There are two ways to currently specify an identifier, the unquoted rule:
identifier = 1*char
and the quoted rule:
identifier =/ quote 1*(unescaped-char / escaped-quote) quote
The char rule contains a set of characters that do not have to be quoted:
char = %x30-39 / ; 0-9
%x41-5A / ; A-Z
%x5F / ; _
%x61-7A / ; a-z
%x7F-10FFFF
There is an ambiguity between the %x30-39 rule and the number rule:
number = ["-"]1*digit
digit = "1" / "2" / "3" / "4" / "5" / "6" / "7" / "8" / "9" / "0"
It's ambiguous which rule to use. Given a string "123", it's not clear whether this should be parsed as an identifier or a number. Existing implementations aren't following this rule (because it's ambiguous) so the grammar should be updated to remove the ambiguity, specifically, an unquoted identifier can only start with the characters [a-zA-Z_].

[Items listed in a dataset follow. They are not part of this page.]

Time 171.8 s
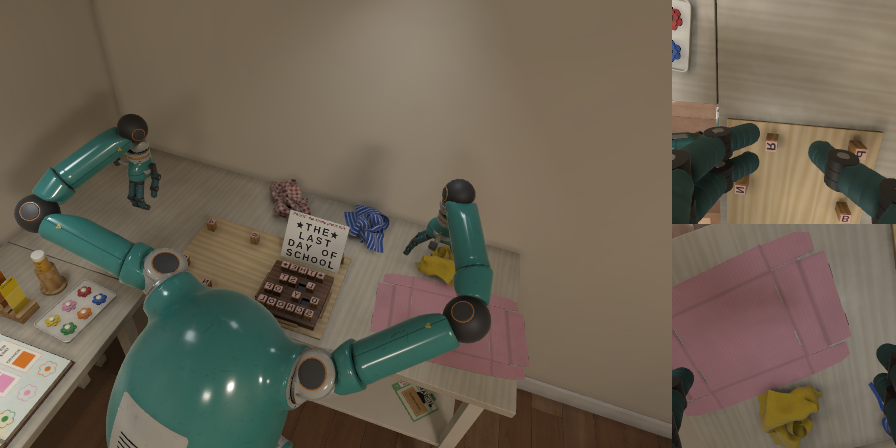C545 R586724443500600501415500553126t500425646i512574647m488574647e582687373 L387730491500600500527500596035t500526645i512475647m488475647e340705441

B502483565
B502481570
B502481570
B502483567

JMESPath supports unicode through the char and unescaped-char rule:
unescaped-char = %x30-10FFFF
char = %x30-39 / ; 0-9
%x41-5A / ; A-Z
%x5F / ; _
%x61-7A / ; a-z
%x7F-10FFFF
However, JSON supports a syntax for escaping unicode characters. Any character in the Basic Multilingual Plane (BMP) can be escaped with:
char = escape (%x75 4HEXDIG ) ; \uXXXX
Similar to the way that XPath supports numeric character references used in XML (&#nnnn), JMESPath should support the same escape sequences used in JSON. JSON also supports a 12 character escape sequence for characters outside of the BMP, by encoding the UTF-16 surrogate pair. For example, the code point U+1D11E can be represented as "\uD834\uDD1E".
Consider the following JSON object:
{"foo\nbar": "baz"}
A JMESPath expression should be able to retrieve the value of baz. With the current grammar, one must rely on the environment's ability to input control characters such as the newline (%x0A). This can be problematic in certain environments. For example, in python, this is not a problem:
>>> jmespath_expression = "foo\nbar"
Python will interpret the sequence "\n" (%x5C %x6E) as the newline character %x0A. However, consider Bash:
$ foo --jmespath-expression "foo\nbar"
In this situation, bash will not interpret the "\n" (%x5C %x6E) sequence.
The char rule contains a set of characters that do not have to be quoted. The new set of characters that do not have to quoted will be:
unquoted-string = (%x41-5A / %x61-7A / %x5F) *(%x30-39 / %x41-5A / %x5F / %x61-7A)
In order for an identifier to not be quoted, it must start with [A-Za-z_], then must be followed by zero or more [0-9A-Za-z_].
The unquoted rule is updated to account for all JSON supported escape sequences:
quoted-string =/ quote 1*(unescaped-char / escaped-char) quote
The full rule for an identifier is:
identifier = unquoted-string / quoted-string
unquoted-string = (%x41-5A / %x61-7A / %x5F) *( ; a-zA-Z_
%x30-39 / ; 0-9
%x41-5A / ; A-Z
%x5F / ; _
%x61-7A) ; a-z
quoted-string = quote 1*(unescaped-char / escaped-char) quote
unescaped-char = %x20-21 / %x23-5B / %x5D-10FFFF
escape = %x5C ; Back slash: \
quote = %x22 ; Double quote: '"'
escaped-char = escape (
%x22 / ; " quotation mark U+0022
%x5C / ; \ reverse solidus U+005C
%x2F / ; / solidus U+002F
%x62 / ; b backspace U+0008
%x66 / ; f form feed U+000C
%x6E / ; n line feed U+000A
%x72 / ; r carriage return U+000D
%x74 / ; t tab U+0009
%x75 4HEXDIG ) ; uXXXX U+XXXX
Adopting the same string rules as JSON strings will allow users familiar with JSON semantics to understand how JMESPath identifiers will work.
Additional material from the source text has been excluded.